Например, парень сталкивает своего мальчика с балкона, и заявляет, что это несчастный случай: парнишка поскользнулся на плевке Кей-Уай и катапультировался через поручни. Свидетелей нет. Он, похоже, чист. Тут высаживается Вилли Ли.
Л и. Видите ли, м-р Трокмортон, я на мели.
Т р о к м о р т о н. На мели! Не знаю почему вы приходите ко мне с этим вопиющим открытием. Это совершенно безвкусно. У вас совсем нет гордости?
Л и. Мне казалось, что вы могли бы помочь американскому соотечественнику и купить у меня эту безделушку. (Он показывает на немецкий шпионский фотоаппарат, прикрепленный к мощному полевому биноклю для фотографирования на большом расстоянии.) Это чего-то стоит.
Т р о к м о р т о н. Отнесите это в антикварную лавку. Я не интересуюсь фотографией.
Л и. Но это не обыкновенная безделица. Взгляните с балкона... Скажите, не тот ли это балкон, с которого свалился паренек?
Трокмортон холодно смотрит на него. Ли заикается, притворяется, будто он смущен.

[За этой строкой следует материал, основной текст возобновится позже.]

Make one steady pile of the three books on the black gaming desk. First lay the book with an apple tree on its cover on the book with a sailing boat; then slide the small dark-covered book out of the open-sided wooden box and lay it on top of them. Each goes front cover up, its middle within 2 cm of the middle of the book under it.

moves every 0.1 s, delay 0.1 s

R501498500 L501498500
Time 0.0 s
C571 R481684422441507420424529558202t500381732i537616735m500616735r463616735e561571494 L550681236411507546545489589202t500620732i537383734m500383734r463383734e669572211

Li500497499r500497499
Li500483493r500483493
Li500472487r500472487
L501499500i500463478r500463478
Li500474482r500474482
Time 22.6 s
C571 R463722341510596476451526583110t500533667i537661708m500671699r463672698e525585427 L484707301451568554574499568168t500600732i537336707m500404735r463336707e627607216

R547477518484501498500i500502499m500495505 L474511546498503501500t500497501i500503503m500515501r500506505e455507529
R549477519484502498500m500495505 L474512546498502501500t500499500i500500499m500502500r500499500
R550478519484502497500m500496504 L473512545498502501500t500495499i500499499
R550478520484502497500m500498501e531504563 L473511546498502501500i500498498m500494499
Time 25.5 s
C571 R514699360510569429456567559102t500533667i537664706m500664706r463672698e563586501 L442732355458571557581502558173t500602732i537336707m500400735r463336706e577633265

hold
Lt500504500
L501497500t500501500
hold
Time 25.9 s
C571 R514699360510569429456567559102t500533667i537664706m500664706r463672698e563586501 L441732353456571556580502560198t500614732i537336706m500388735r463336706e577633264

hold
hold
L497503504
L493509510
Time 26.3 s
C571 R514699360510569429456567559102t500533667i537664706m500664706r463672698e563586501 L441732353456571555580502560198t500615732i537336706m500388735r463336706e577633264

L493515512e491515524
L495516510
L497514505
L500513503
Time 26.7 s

Л и. Теперь я надеюсь, я ничего такого не сделал и не сказал. Это должно быть было ужасным шоком для вас - потеря друга... и такого хорошего друга... Что я хотел сказать, это что с того балкона вы с трудом можете рассмотреть мою берлогу в бедной части Медины, но если бы я фотографировал с того балкона, на фотографии было бы видно мою квартиру и грязные окна, и разбитое оконное стекло, отремонтированное с помощью клейкой ленты...
Т р о к м о р т о н (поглядывая на часы). Мне не интересно. Сейчас, если вы меня извините, у меня назначена встреча...
Л и. Я сожалею, что отнимаю у вас время... Как я сказал, вы могли бы сфотографировать мое жилище, или я мог бы фотографировать с другого конца делать фотографии вашего места жительства. Я сделал несколько, м-р Трокмортон... Надеюсь, вы не сочтете меня самонадеянным. (Он достает несколько фотографий.) Я очень хороший фотограф. Может бы вам хотелось бы купить некоторые из этих фотографий вашего дома и того балкона, которые сделал я...
Т р о к м о р т о н. Не могли бы вы покинуть дом.
Л и. Но, м-р Трокмортон, одна из фотографий очень интересная. (Он держит фотографию в трех дюймах от лица Трокмортона. Трокмортон отводит лицо назад. В булькающем звуке его горла умирает крик ярости. Он подходит к креслу и бросается в него, как старик, у которого удар.)
Л и. Как поется в песне, мистер Трокмортон, вы начинаете видеть свет... Как вас по имени, дорогой? (Он садится на подлокотник кресла Трокмортона и игриво ерошит его волосы.) У меня было что-то типа предчувствия, что мы познакомимся друг с другом получше... будем чаще видеться.
У меня такое чувство, что свою подлинную работу я не могу начать или, на более глубоком уровне, никогда не начну. То, чем я занимаюсь, - всего лишь отговорка, увертка, заметки.